What is a Changed Circumstance Under TRID

One of the most important topics for a lender (or processor) to understand in regards to mortgage loans relates to when a revised Loan Estimate (LE) is required.   As TRID rules have been around for several years now, you would think that most lenders and processors would have this figured out - which they do for the most part.  In reality, the problem I keep seeing is not that a creditor forgets to provide an LE, but rather, that many creditors are wasting their time (and causing confusion) by providing too many Loan Estimates.

When a creditor provides a Loan Estimate that is not required, this creates a number of challenges.  First, unnecessary revised Loan Estimates can confuse applicants who are already overwhelmed by the disclosures they are receiving.  Secondly, unnecessary revised Loan Estimates create additional work and expenses for the creditor as the LEs must be prepared and appropriately delivered.

That said, the biggest problem I tend to see when a financial institution provides unnecessary Loan Estimates is that this practice creates significant confusion regarding the “good faith” rules (i.e. the tolerance calculations).  For example, if a Loan Estimate is provided, out of courtesy, the fees on the new LE cannot be used for calculating good faith (tolerances) under Regulation Z. This makes it very difficult for creditors, auditors, and examiners, to know which numbers are supposed to be used for good faith purposes.

Therefore, it is important for every loan officer and loan processor to fully understand what a changed circumstance is under TRID so they know what exact conditions can be used reset the tolerances for determining good faith.

Defining Good Faith

Good faith is the term referred to in Regulation Z which requires creditors to reimburse customer for certain fee increases on the Closing Disclosure (final costs) which are more than what was disclosed on the initial Loan Estimate.  In other words, creditors are required by law to quote fees in “good faith.” Otherwise, the law requires them to refund those fees. This is extremely important to understand because financial institutions have some protection if they self identify and reimburse customers for violations of the good faith rules.

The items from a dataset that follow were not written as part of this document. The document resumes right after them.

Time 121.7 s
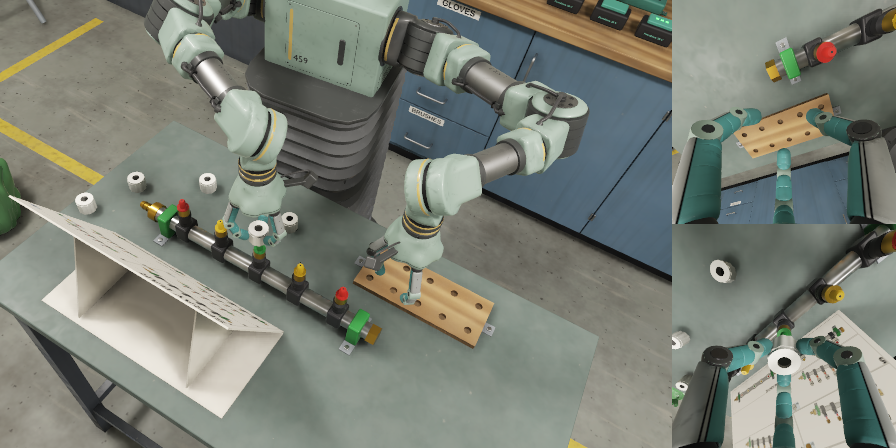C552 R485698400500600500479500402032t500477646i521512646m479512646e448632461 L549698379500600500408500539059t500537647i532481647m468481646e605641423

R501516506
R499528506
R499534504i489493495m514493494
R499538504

Why Understanding the Changed Circumstance Rules are Important

To understand why the changed circumstance rules are important, we must first understand why a revised Loan Estimate may be provided. Under Regulation Z, a revised Loan Estimate may be provided to applicants for one of three reasons:

  1. As a courtesy to the applicant

  2. Due to a requirement of the Regulation

  3. In order to reset a fee for determining “good faith”

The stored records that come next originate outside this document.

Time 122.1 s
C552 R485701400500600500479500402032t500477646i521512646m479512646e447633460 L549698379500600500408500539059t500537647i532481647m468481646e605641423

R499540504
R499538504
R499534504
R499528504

First off, while the original TRID rules didn’t specifically state this, TRID 2.0 clarified in a new comment #4 that a creditor is permitted to provide a revised Loan Estimate to consumers out of courtesy:  

"4. Revised disclosures for general informational purposes. Section 1026.19(e)(3)(iv) does not prohibit the creditor from issuing revised disclosures for informational purposes, e.g., to keep the consumer apprised of updated information, even if the revised disclosures may not be used for purposes of determining good faith under § 1026.19(e)(3)(i) and (ii). See comment 19(e)(3)(iv)(A)-1.ii for an example in which the creditor issues revised disclosures even though the sum of all costs subject to the 10 percent tolerance category has not increased by more than 10 percent."

Some banks or credit unions provide a courtesy LE only when a consumer requests it, while others do it for just about every single change to the Loan Estimate.  As discussed previously, this can be problematic as a courtesy LE does not reset any fees or charges when determining good faith.

Secondly, a revised Loan Estimate may be provided because Regulation Z requires it.  In reality, there is technically only one reason why a revised LE must be issued: when an application with an initially floating rate is subsequently locked before a CD is issued.  This requirement comes from 1026.19(e)(3)(iv)(D) of Regulation Z which states the following:

“(D) Interest rate dependent charges. The points or lender credits change because the interest rate was not locked when the disclosures required under paragraph (e)(1)(i) of this section were provided. No later than three business days after the date the interest rate is locked, the creditor shall provide a revised version of the disclosures required under paragraph (e)(1)(i) of this section to the consumer with the revised interest rate, the points disclosed pursuant to § 1026.37(f)(1), lender credits, and any other interest rate dependent charges and terms.”

Again, this regulatory requirement where a bank must provide a revised Loan Estimate relates to instances when a rate is locked for the first time after an initial LE was already provided, but before a Closing Disclosure was provided.  If a Closing Disclosure was provided before an initially floating rate is finally locked, a revised CD is only needed if the information on the CD becomes inaccurate.

The final reason a revised Loan Estimate may be used ito reset a fee for determining “good faith” is often referred to as a changed circumstance.

Defining a Changed Circumstance

The term “changed circumstance” is often referred to as the reason a revised Loan Estimate must be provided, which can reset the fees and tolerance buckets used to calculate any possible reimbursements.  Technically speaking, “changed circumstances” isn’t the best term to explain the requirements under Regulation Z.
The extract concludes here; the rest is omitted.